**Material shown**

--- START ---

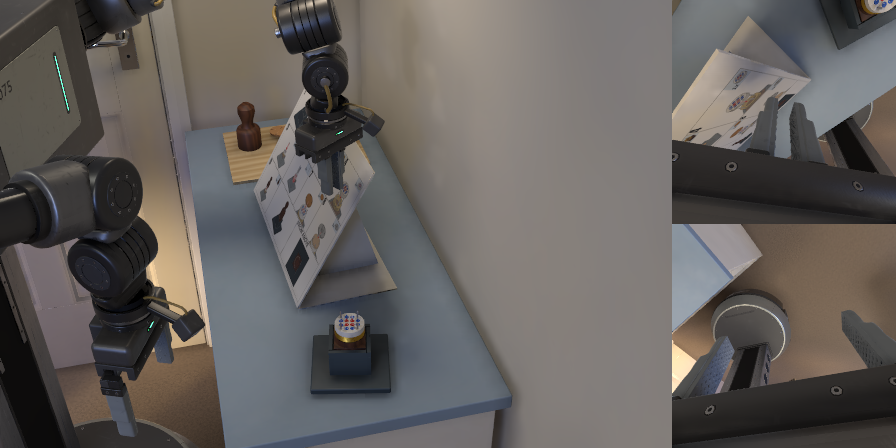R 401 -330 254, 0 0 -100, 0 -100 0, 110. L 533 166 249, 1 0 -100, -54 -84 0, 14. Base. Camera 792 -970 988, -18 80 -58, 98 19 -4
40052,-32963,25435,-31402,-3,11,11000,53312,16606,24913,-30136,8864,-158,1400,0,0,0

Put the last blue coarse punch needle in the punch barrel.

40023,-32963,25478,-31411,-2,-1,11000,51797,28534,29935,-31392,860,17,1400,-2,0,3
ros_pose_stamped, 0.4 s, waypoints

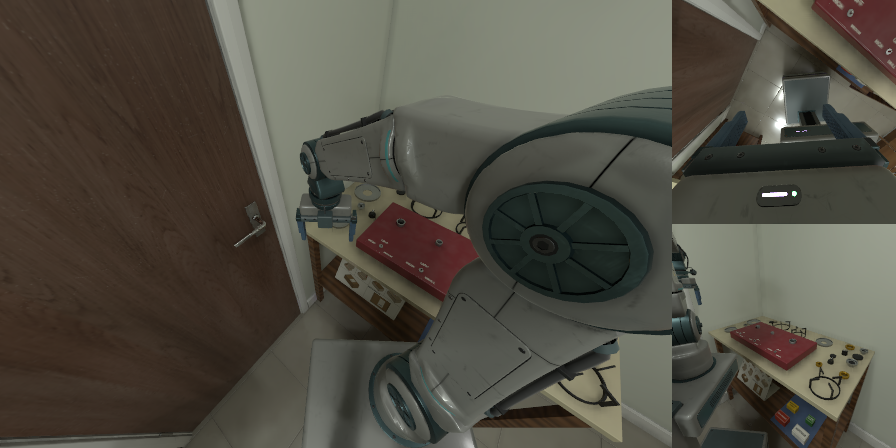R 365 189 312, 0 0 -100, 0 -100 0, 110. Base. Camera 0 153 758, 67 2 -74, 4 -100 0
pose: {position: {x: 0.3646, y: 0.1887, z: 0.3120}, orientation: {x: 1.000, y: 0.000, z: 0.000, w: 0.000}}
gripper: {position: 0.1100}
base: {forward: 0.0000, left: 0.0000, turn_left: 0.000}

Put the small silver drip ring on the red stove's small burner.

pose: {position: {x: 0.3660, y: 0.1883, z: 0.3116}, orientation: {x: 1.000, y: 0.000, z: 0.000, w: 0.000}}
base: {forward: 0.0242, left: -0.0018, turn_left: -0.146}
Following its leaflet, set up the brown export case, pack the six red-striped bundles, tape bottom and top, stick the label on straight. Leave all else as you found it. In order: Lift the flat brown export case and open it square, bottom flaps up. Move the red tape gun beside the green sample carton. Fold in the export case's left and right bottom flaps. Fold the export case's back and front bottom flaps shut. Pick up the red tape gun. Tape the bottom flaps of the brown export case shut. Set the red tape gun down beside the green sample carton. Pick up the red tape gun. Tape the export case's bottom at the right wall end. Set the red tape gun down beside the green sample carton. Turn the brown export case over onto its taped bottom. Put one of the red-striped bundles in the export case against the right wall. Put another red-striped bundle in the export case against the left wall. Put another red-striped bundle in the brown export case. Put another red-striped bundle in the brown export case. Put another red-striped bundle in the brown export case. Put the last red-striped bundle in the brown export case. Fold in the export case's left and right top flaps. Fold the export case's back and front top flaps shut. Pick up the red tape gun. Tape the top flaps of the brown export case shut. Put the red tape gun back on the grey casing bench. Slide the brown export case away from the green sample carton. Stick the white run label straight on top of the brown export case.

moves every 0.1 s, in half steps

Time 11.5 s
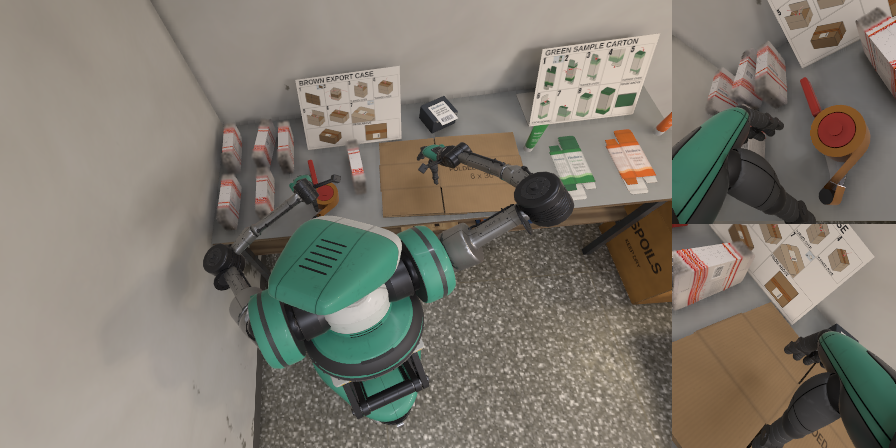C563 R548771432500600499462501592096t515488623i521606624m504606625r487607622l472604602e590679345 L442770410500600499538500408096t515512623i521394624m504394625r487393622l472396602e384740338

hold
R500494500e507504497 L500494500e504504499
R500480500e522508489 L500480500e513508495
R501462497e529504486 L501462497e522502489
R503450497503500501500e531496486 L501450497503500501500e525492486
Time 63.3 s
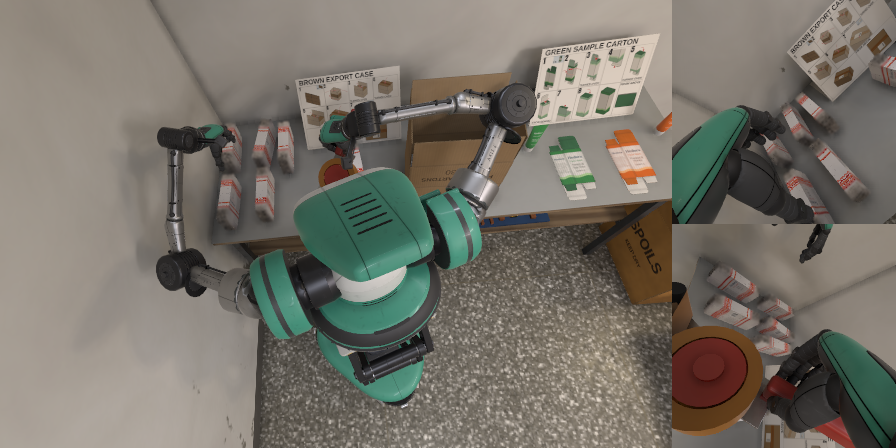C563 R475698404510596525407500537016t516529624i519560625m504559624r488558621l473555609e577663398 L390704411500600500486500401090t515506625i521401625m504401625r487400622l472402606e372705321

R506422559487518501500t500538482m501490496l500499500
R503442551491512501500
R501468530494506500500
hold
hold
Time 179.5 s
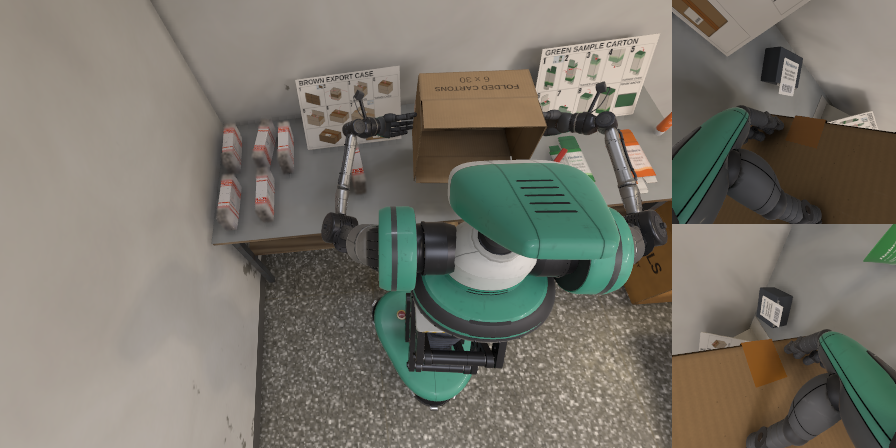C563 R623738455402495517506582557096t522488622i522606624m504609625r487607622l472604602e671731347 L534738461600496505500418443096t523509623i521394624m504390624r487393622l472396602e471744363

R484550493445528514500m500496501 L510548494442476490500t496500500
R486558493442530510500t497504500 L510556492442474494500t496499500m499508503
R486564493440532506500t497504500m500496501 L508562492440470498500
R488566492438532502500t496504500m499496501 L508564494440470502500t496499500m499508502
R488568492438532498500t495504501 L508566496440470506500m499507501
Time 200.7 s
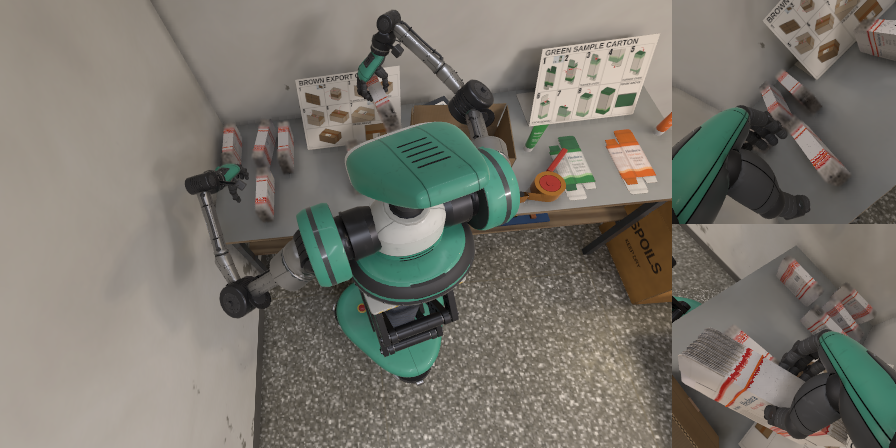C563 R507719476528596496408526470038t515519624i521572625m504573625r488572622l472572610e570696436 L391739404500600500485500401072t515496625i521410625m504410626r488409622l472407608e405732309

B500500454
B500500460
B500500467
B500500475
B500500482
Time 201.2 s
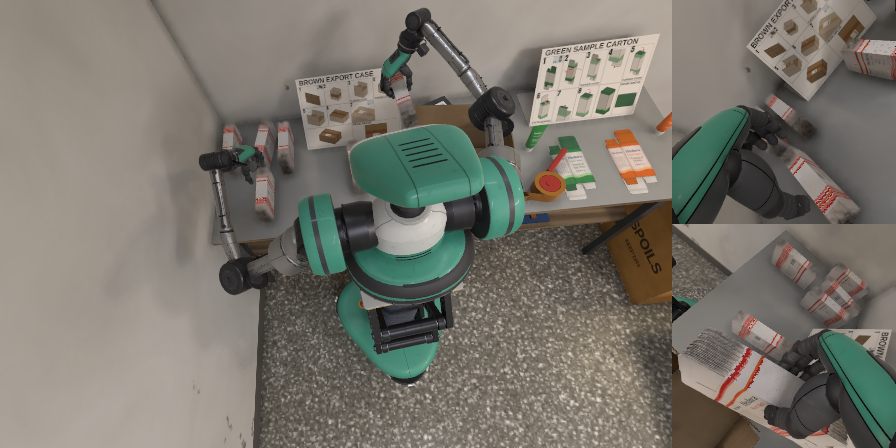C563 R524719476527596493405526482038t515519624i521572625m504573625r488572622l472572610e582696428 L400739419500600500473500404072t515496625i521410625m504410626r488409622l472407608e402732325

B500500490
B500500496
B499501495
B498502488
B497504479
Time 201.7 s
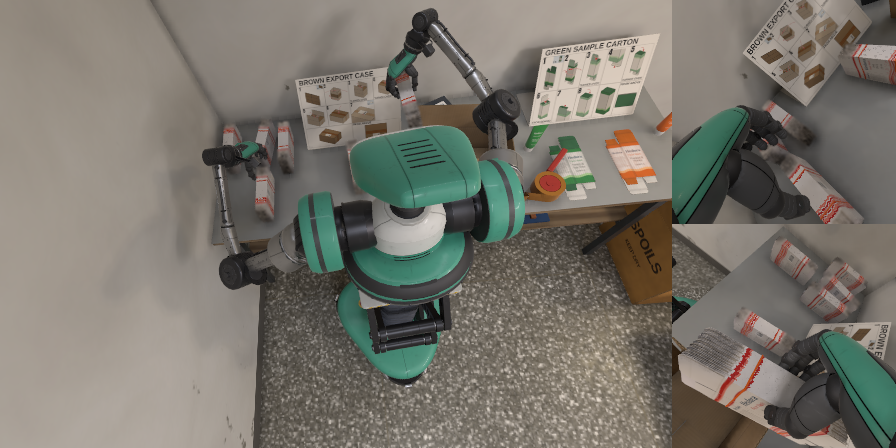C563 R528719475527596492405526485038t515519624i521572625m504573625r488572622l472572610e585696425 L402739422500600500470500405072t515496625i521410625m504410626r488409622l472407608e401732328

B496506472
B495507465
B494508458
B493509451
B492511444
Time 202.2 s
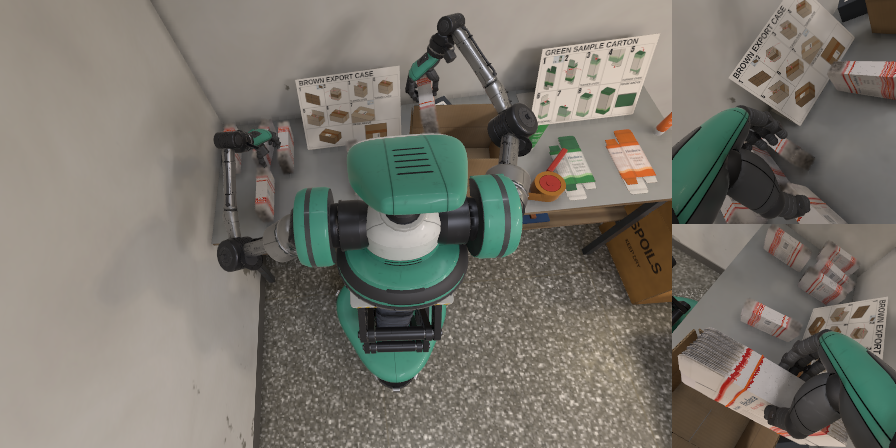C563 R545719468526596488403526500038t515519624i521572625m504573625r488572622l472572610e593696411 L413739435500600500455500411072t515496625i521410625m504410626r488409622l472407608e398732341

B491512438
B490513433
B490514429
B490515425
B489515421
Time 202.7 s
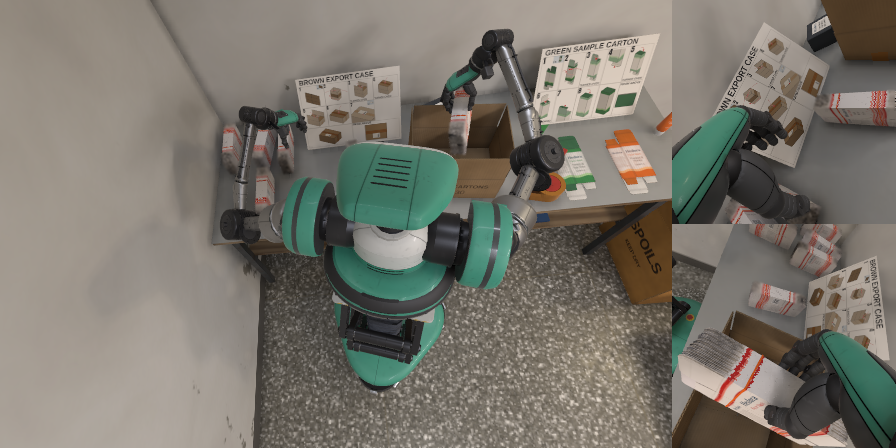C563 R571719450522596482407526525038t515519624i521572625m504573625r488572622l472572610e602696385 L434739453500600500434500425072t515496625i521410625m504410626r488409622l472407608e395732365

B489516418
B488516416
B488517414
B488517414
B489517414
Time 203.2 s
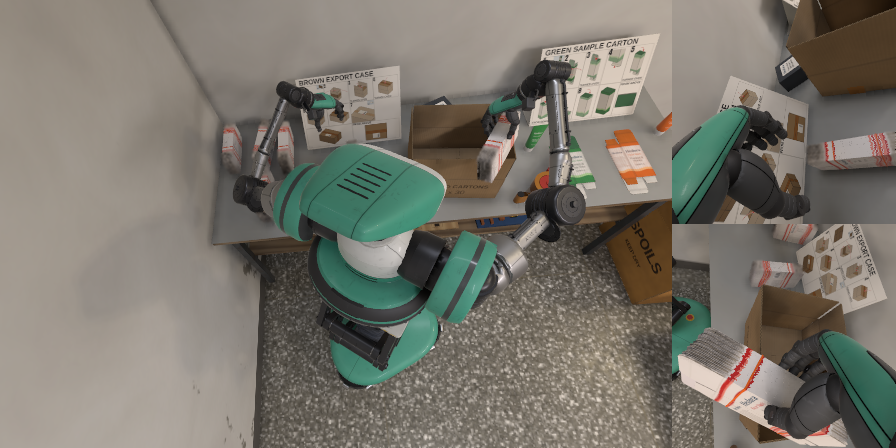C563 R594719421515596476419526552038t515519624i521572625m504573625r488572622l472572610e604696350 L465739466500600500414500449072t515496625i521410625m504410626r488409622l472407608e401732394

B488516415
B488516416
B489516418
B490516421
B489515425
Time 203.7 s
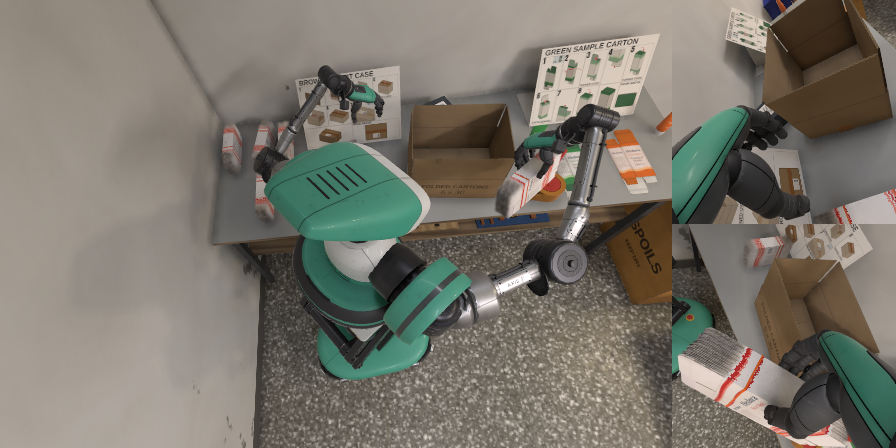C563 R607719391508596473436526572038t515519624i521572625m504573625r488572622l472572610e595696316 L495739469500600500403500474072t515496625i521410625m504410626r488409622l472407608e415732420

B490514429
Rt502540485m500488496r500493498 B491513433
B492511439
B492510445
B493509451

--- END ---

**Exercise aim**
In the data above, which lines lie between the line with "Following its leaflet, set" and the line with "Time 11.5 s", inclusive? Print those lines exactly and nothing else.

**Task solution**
Following its leaflet, set up the brown export case, pack the six red-striped bundles, tape bottom and top, stick the label on straight. Leave all else as you found it. In order: Lift the flat brown export case and open it square, bottom flaps up. Move the red tape gun beside the green sample carton. Fold in the export case's left and right bottom flaps. Fold the export case's back and front bottom flaps shut. Pick up the red tape gun. Tape the bottom flaps of the brown export case shut. Set the red tape gun down beside the green sample carton. Pick up the red tape gun. Tape the export case's bottom at the right wall end. Set the red tape gun down beside the green sample carton. Turn the brown export case over onto its taped bottom. Put one of the red-striped bundles in the export case against the right wall. Put another red-striped bundle in the export case against the left wall. Put another red-striped bundle in the brown export case. Put another red-striped bundle in the brown export case. Put another red-striped bundle in the brown export case. Put the last red-striped bundle in the brown export case. Fold in the export case's left and right top flaps. Fold the export case's back and front top flaps shut. Pick up the red tape gun. Tape the top flaps of the brown export case shut. Put the red tape gun back on the grey casing bench. Slide the brown export case away from the green sample carton. Stick the white run label straight on top of the brown export case.

moves every 0.1 s, in half steps

Time 11.5 s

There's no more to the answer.